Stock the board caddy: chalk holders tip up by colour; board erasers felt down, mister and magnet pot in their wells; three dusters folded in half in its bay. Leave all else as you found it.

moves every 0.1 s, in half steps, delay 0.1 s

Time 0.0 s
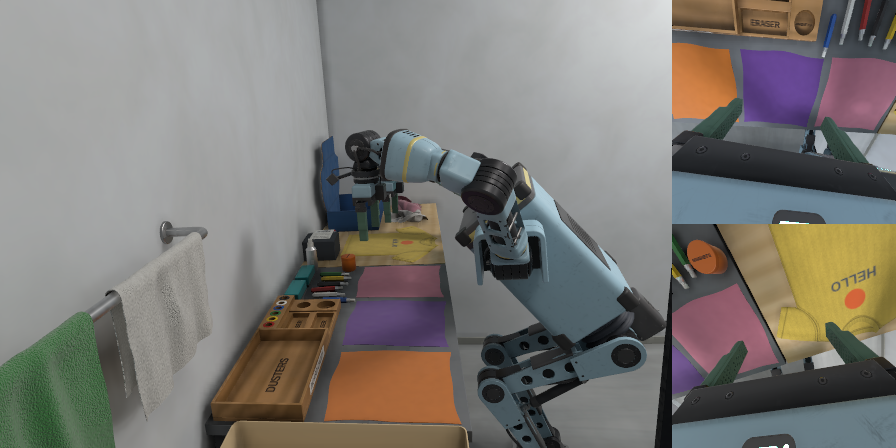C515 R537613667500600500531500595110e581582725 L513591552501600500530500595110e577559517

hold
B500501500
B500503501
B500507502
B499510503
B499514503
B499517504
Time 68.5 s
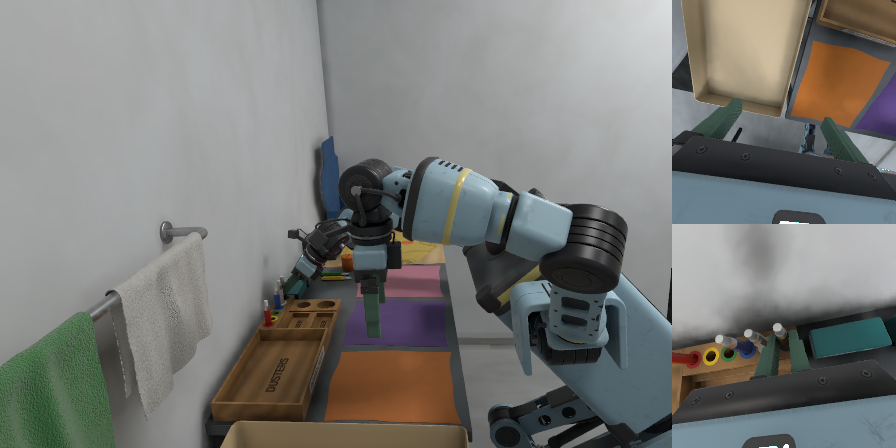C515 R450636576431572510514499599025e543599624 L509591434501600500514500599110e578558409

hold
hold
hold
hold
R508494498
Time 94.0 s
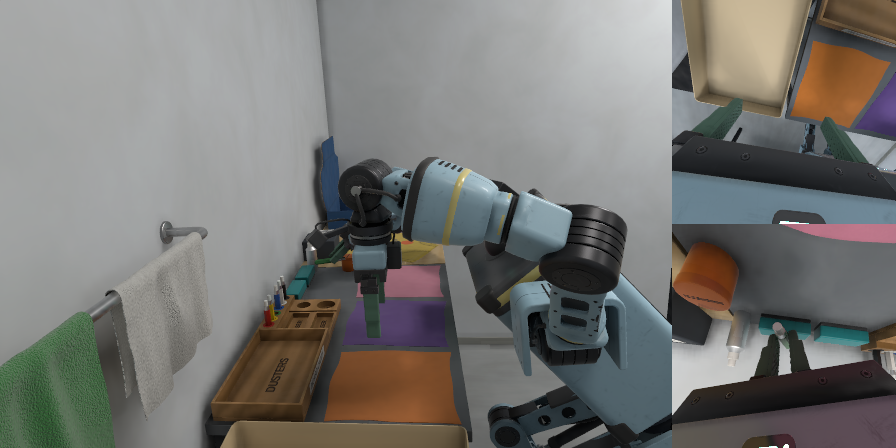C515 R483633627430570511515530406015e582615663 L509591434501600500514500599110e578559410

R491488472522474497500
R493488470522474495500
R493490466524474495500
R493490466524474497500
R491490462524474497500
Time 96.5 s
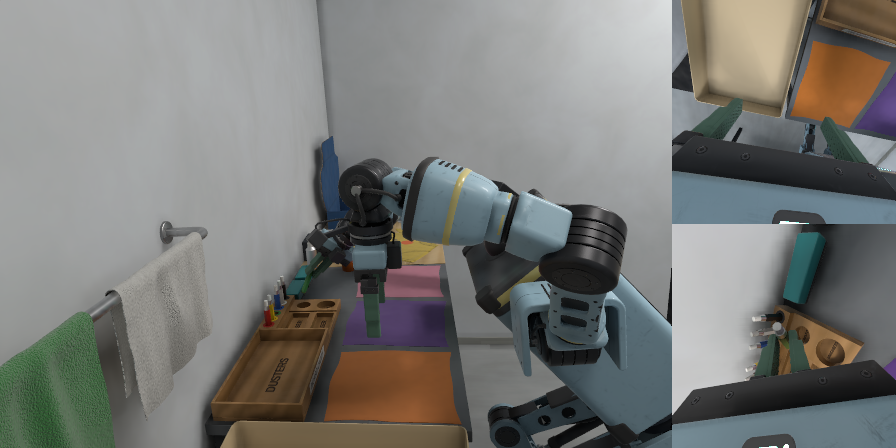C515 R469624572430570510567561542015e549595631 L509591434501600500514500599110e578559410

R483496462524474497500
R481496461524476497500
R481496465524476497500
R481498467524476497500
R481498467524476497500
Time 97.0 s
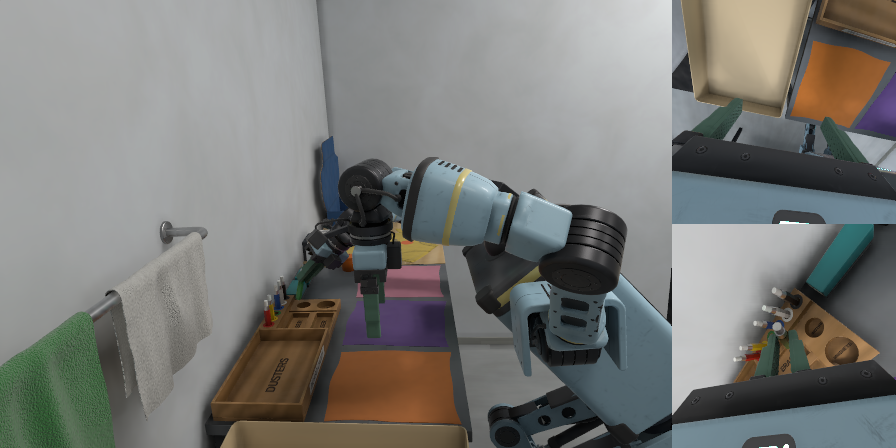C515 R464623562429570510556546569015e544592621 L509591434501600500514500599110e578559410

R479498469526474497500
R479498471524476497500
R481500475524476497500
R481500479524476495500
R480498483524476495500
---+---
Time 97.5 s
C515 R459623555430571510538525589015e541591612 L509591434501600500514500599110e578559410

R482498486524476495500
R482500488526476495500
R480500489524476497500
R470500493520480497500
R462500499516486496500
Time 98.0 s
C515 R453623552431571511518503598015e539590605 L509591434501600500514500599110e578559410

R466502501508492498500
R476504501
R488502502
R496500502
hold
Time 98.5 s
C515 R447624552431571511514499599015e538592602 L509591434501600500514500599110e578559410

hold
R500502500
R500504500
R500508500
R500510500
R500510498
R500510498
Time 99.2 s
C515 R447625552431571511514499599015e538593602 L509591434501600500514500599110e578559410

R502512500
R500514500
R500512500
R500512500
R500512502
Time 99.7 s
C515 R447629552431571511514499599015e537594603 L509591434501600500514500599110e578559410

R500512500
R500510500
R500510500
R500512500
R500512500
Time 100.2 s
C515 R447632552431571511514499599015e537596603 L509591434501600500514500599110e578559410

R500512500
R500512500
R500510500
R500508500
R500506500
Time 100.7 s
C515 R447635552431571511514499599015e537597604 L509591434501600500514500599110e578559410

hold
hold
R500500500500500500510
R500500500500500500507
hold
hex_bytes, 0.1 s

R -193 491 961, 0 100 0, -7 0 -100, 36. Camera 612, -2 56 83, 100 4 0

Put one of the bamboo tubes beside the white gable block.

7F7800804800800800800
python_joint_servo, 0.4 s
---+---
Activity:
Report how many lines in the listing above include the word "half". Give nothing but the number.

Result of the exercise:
2